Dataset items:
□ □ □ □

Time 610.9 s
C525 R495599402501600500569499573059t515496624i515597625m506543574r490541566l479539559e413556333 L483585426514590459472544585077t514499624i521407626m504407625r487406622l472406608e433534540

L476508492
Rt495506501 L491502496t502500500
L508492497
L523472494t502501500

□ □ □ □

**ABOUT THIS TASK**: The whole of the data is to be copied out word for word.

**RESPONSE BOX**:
Time 610.9 s
C525 R495599402501600500569499573059t515496624i515597625m506543574r490541566l479539559e413556333 L483585426514590459472544585077t514499624i521407626m504407625r487406622l472406608e433534540

L476508492
Rt495506501 L491502496t502500500
L508492497
L523472494t502501500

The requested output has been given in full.